I think @Gacko put in a PR to allow period and other chars in some places but (as @rouke-broersma poonted out) that pathType value required is ImplementationSpecific

[rouke-broersma]

I think @Gacko put in a PR to allow period and other chars in some places but (as @rouke-broersma poonted out) that pathType value required is ImplementationSpecific

Could you link the pr? I could not find it

[longwuyuan]

@Gacko hoping you can comment here about the PR in which you added dot/period and other characters as valid characters.

[bgehman]

Period is unfortunately not going to be allowed so you will have to change the path type to ImplementationSpecific.

Instead of fixing the validation regex so that it properly validates URL Paths (and . is definitely a valid char in URL paths) -- we are instead telling everyone to use ImplementationSpecific to bypass the controllers new strict URL path validations -- and this will somehow lead to better security?

https://www.ietf.org/rfc/rfc3986.txt

2.3. Unreserved Characters
Characters that are allowed in a URI but do not have a reserved
purpose are called unreserved. These include uppercase and lowercase
letters, decimal digits, hyphen, period, underscore, and tilde.
unreserved = ALPHA / DIGIT / "-" / "." / "_" / "~"

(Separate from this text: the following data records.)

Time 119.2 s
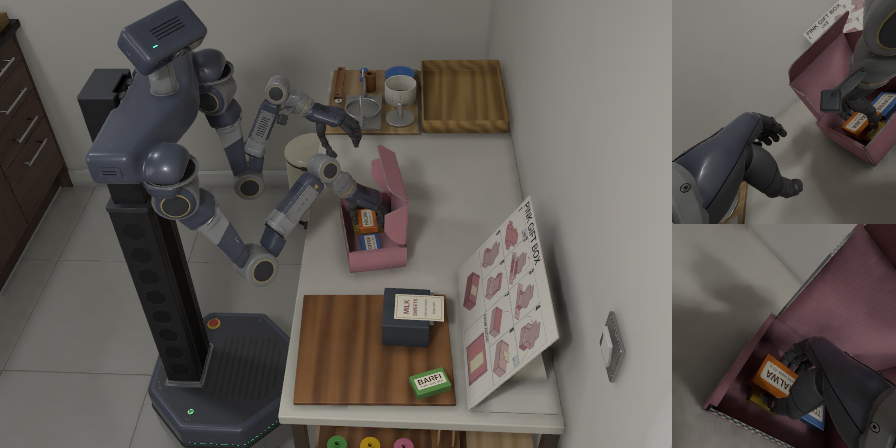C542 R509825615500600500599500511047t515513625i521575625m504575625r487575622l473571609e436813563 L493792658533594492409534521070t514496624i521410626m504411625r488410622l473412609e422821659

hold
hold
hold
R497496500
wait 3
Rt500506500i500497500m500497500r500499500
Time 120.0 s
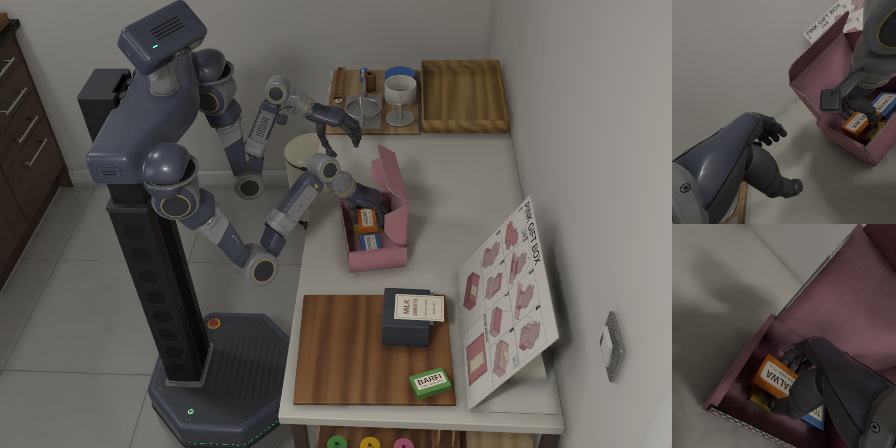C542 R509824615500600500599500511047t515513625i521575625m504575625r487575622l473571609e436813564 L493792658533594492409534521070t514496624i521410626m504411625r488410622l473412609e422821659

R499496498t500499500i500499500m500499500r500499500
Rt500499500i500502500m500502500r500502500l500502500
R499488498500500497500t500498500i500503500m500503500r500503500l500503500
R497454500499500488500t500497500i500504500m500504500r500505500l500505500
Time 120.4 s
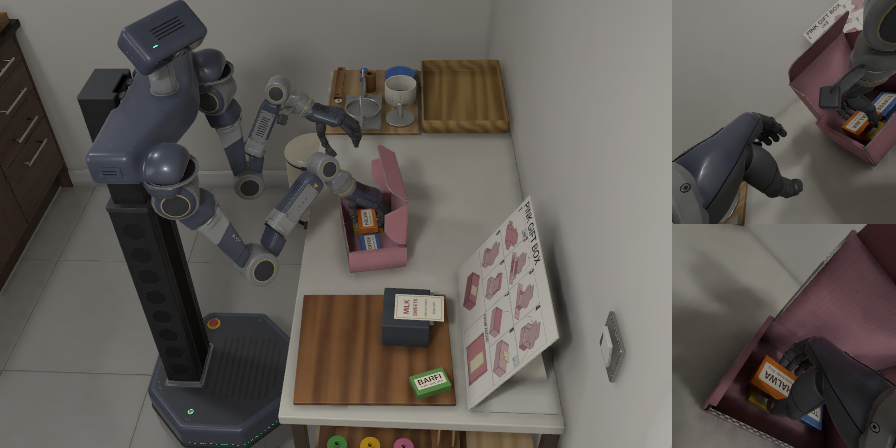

It seems to me the original issue (CVE) is that the controller is treating the path as a regex string? I am not seeing in the docs where controllers are supposed to do that. If people want to use regex defined paths, they should use ImplementationSpecific (and its great ingress-nginx provides that capability for people who want it).

However, Prefix/Exact pathTypes should be treated as literal (not regex) strings, and its validation should conform to the published RFCs.

[rouke-broersma]

I agree, which is why I reported this issue.